Was she true or false? That lay in the mystery of the past. As a dying man he had no past. He forgave her, even if she were false. Whither he went she could not follow. He must die, and leave revenge to his people. Soon they will know the treachery of the king. His faithful subject, the seeming pilgrim, will ride straight to Burgos, call together the Cortes, and declare war. But little will that help him when he is dead! Alas! all fails!
Day after day he waited for some sign from the friend who had risked his life to find him. None came. He was forgotten, and he longed to die!
In the dead of night he had thrown himself on a rough couch of ox-hide, and, hiding his face in his hands, groaned heavily.

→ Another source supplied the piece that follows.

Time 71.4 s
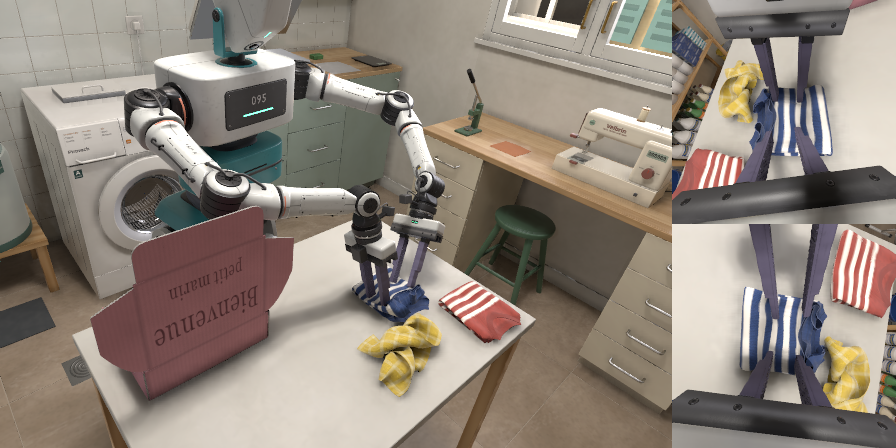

At length a feverish sleep had come to his relief, when, starting up, it seemed that the silence was broken by a sound of footsteps.
“Now, by the wounds of Christ, my hour is come,” he told himself. “King Garcia will take from me that life he dare not attempt by combat in the field,” and he rose up to meet death as became a man.
The footsteps came nearer and nearer and now there is the dim glimmer of a light.
“They come, they come; but how cautiously. Is it that the assassins would strike me while I sleep?”
Plainer and plainer were the steps, and brighter and brighter shone the light which fell across the floor. Now they are at hand, close at the door. Deftly and noiselessly the heavy chains are loosed. The door opens. A figure, dim in the shadow, stands before him. He strains his eyes in the darkness. Great God! Can it be true? It is the Infanta! She is alone.
“Ava, my princess!” cries Fernan, and such a transport of rapture possesses him the words will scarcely come, “you are not false,” and he clasps her to his heart.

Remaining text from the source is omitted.